Dr Cecile Crosnier

Senior Staff Scientist

Alumni

This person is a member of Sanger Institute Alumni.

Cecile’s main interest is the identification of new interactions between proteins displayed at the cellular surface of pathogens and of their hosts. Her primary focus has been on two human parasitic diseases most prevalent in developing countries, malaria and schistosomiasis. The identification of interactions involved in parasite invasion of their host could help in the rational design of new vaccines and therapies.

I joined the Wright faculty lab in 2007 and have mostly been working on the identification of new receptor-ligand interactions between pathogens and their host. To identify targets that can be easily accessible to therapeutics, we have been focusing on pathogen and host proteins that are displayed at the cell surface. My role is to compile, express and test large libraries of recombinant proteins that represent the cell surface repertoire of various pathogens.

I first focused on cell surface proteins displayed at the surface of merozoites, the blood-stage form of the Plasmodium falciparum parasite that causes malaria. Using a technique to detect low affinity extracellular interactions, I screened this panel of parasite proteins against a library of proteins present at the surface of the human red blood cell. Using this approach, I identified some new host-pathogen interactions, including the one between the P. falciparum RH5 and human basigin, which is essential for the invasion of P. falciparum into the human erythrocyte. RH5 has now become a primary target in the development of an effective vaccine against malaria.

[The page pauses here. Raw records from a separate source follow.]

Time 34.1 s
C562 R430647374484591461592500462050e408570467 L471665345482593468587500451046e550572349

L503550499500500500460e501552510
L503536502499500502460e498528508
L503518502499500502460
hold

More recently, I have begun a new project looking at extracellular proteins of Schistosoma mansoni, the parasite that causes bilharzia, for which no vaccine is available despite being the second most common parasitic disease. We have compiled a library proteins mostly expressed at the schistomula stage, which occurs shortly after the parasite has penetrated the human host’s skin. Using a systematic screening approach, we hope to identify new vaccine targets.